Вид фараона был чудом. Его колесница, сплошь из чистого золота – с золотыми колесами, золотыми стенками и золотым дышлом, – была покрыта чеканными изображеньями, разглядеть которые, однако, не удавалось, ибо на ярком полуденном солнце она сверкала так ослепительно, что глазам становилось невмоготу; а так как колеса ее и копыта коней взметали густые клубы пыли, то казалось, будто фараон мчится в дыму и пламени, и зрелище это было и страшным, и величественным.

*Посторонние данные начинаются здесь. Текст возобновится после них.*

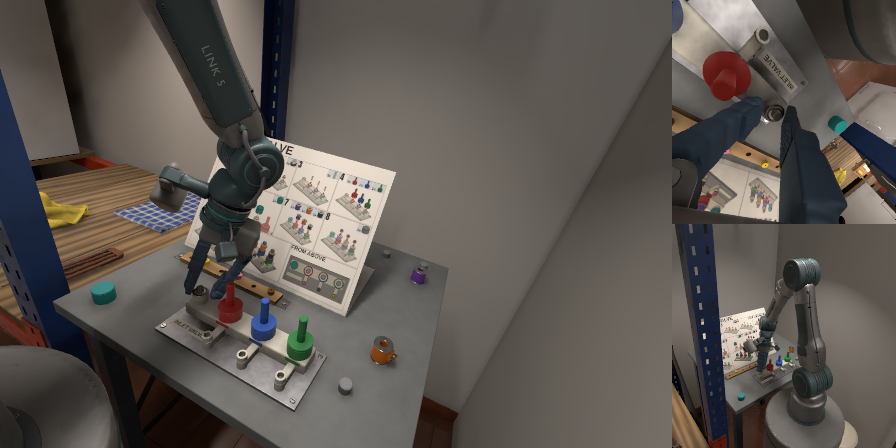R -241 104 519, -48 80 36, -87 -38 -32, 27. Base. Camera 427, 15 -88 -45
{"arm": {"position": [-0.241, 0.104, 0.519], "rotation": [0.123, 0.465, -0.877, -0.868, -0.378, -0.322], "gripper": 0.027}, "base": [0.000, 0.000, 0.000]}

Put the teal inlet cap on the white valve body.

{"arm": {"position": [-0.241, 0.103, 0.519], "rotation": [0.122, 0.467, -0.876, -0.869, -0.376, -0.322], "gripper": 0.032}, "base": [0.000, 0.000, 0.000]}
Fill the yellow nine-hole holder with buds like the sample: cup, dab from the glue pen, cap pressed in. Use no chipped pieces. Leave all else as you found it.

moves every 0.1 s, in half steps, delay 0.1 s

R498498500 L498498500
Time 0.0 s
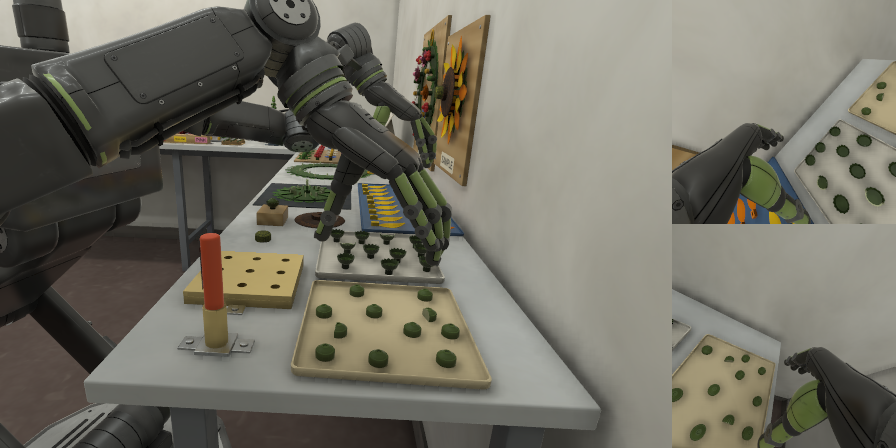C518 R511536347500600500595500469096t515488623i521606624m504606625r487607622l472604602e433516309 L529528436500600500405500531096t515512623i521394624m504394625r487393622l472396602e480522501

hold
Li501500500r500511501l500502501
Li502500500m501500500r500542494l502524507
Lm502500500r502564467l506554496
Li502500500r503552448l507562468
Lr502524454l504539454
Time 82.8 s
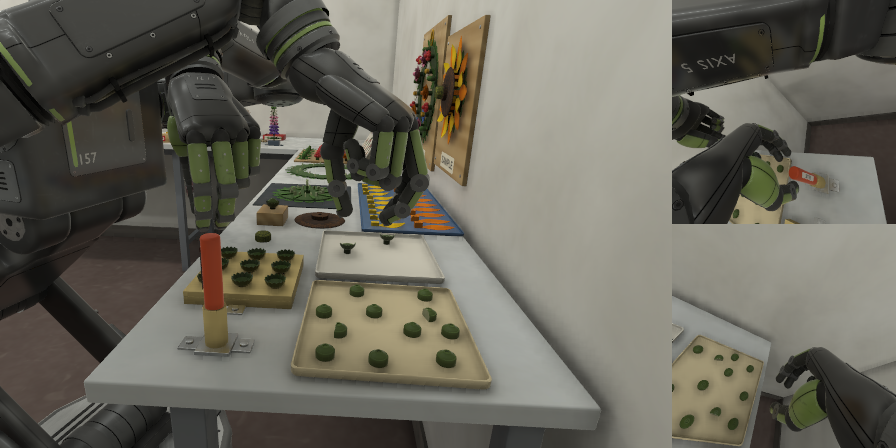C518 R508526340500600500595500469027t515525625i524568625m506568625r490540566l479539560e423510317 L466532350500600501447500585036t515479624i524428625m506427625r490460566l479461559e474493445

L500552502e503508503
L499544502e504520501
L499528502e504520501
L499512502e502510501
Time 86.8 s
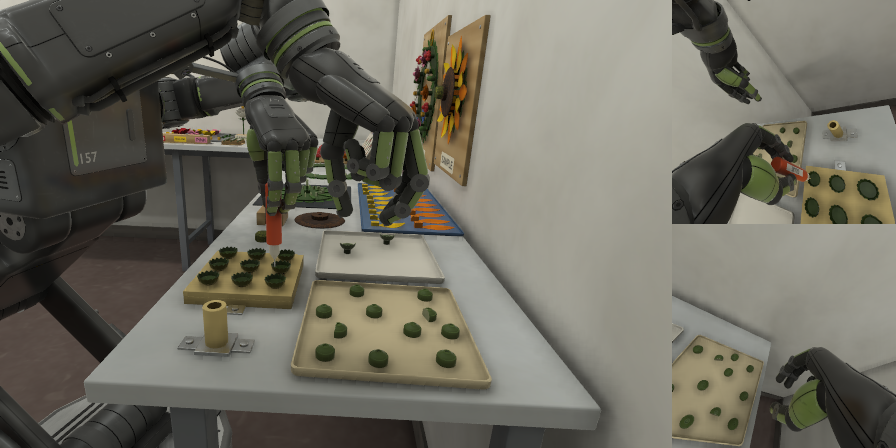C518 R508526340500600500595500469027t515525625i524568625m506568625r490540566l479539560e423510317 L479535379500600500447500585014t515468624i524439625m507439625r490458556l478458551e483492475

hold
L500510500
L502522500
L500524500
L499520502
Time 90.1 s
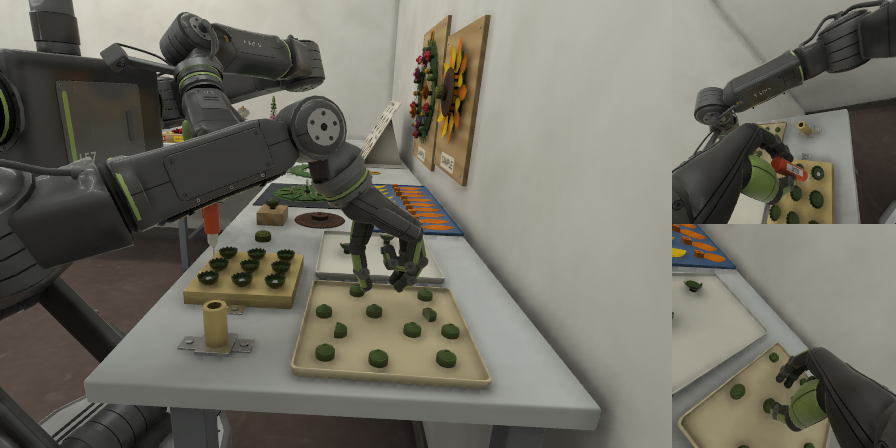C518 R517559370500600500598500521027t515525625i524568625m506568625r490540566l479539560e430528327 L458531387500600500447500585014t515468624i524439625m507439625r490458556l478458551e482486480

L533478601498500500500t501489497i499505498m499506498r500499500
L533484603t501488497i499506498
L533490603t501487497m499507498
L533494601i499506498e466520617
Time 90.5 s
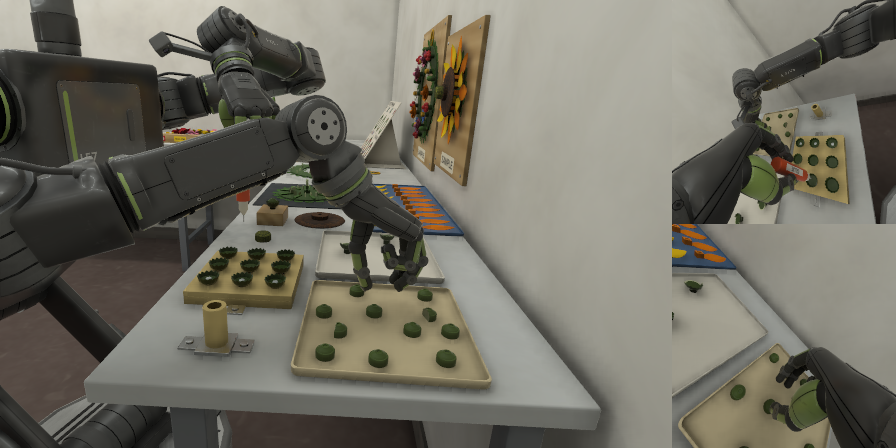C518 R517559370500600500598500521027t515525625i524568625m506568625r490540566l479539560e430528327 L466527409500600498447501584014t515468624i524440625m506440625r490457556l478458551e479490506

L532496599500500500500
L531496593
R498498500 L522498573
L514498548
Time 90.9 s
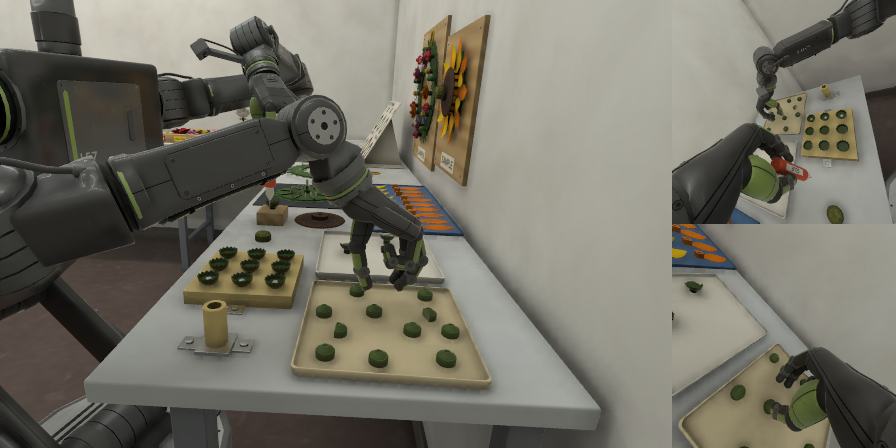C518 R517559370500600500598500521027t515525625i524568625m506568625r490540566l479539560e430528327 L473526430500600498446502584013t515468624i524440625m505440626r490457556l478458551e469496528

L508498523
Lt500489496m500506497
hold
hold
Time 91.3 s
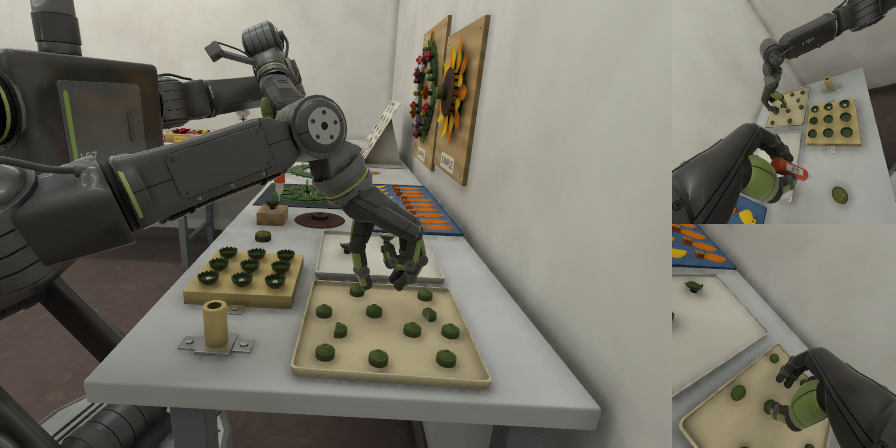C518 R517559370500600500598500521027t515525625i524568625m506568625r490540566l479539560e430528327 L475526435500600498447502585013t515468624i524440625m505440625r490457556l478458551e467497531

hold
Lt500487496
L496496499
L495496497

Казалось, что и кони, запряженные в колесницу, «большая первая упряжка» фараона, как говорили египтяне, вот-вот выдохнут пламя ноздрями – в таком диком плясе неслись эти налитые мышцами жеребцы в нарядной своей сбруе, с золотыми яремными нагрудниками, золотыми же львиными головами и качающимися перьями султанов на темени. Фараон правил сам; он стоял один в огненной колеснице и сжимал поводья левой рукой, а правой, торчком, на какой-то священный лад, косо держал перед грудью, у самого низа сверкающего золотом воротника, бич и изогнутый, черно-белый жезл. Фараон был уже довольно дряхл, это было видно по его ввалившемуся рту, по его усталому взгляду, по спине, которая явно горбилась под белой, как лотос, верхней одеждой. Скулы отчетливо выступали на его худощавом лице, и казалось, что он подрумянил щеки. Сколько всяческих амулетов висело у него на боку под платьем – и завязок, разнообразно скрепленных и сплетенных, и талисманов в виде твердых предметов! Голову его, до самого затылка, покрывала голубая тиара, усеянная желтыми звездами. А в лобной ее части, над носом фараона, мерцая разноцветной финифтью, дыбилась ядовитая змея кобра, волшебное отворотное средство Ра.
Так, не глядя ни вправо, ни влево, проехал царь Верхнего и Нижнего Египта мимо Иосифа. Высокие опахала из страусовых перьев качались над ним, воины-телохранители, щитоносцы и лучники, египтяне, азиаты и негры бежали со знаменами рядом с его колесами, а офицеры следовали за ним в повозках, кузова которых были обтянуты пурпурной кожей. А потом весь народ снова молитвенно загомонил, ибо за этими повозками показалась еще одна, особая, с золотыми, сверкавшими в пыли колесами, и в ней стоял мальчик, лет восьми или девяти, тоже под страусовыми опахалами, и сам держал вожжи и бич слабыми, в браслетах руками. Лицо у него было продолговатое, бледное, с полными, малиново-красными, что особенно подчеркивало эту бледность, губами, печально и приветливо улыбавшимися кричавшей толпе, и полуоткрытыми глазами, подернутыми поволокой не то гордости, не то грусти. Это был Аменхотеп, божественное семя, наследный принц, преемник престола и венцов, когда его предшественник соблаговолит воссоединиться с Солнцем, единственный сын фараона, дитя его старости, его Иосиф. По-детски худое туловище этого возничего было обнажено, если не считать запястий на руках и тускло поблескивавшего финифтяными цветами воротника на шее. Но его плоеный золототканый набедренник захватывал большую часть спины и доходил до икр, хотя спереди, где сверху висел клапан с золотой бахромой, глубокий дугообразный вырез ниже пупка открывал вздутый, как у негритенка, живот. Золототканая повязка, гладко прилегавшая ко лбу, где у мальчика, как и у отца, торчала змея, окутывала его голову, образуя на затылке кошель для волос, а над одним ухом, в виде широкой бахромчатой ленты, у него свисала детская прядь царских сыновей.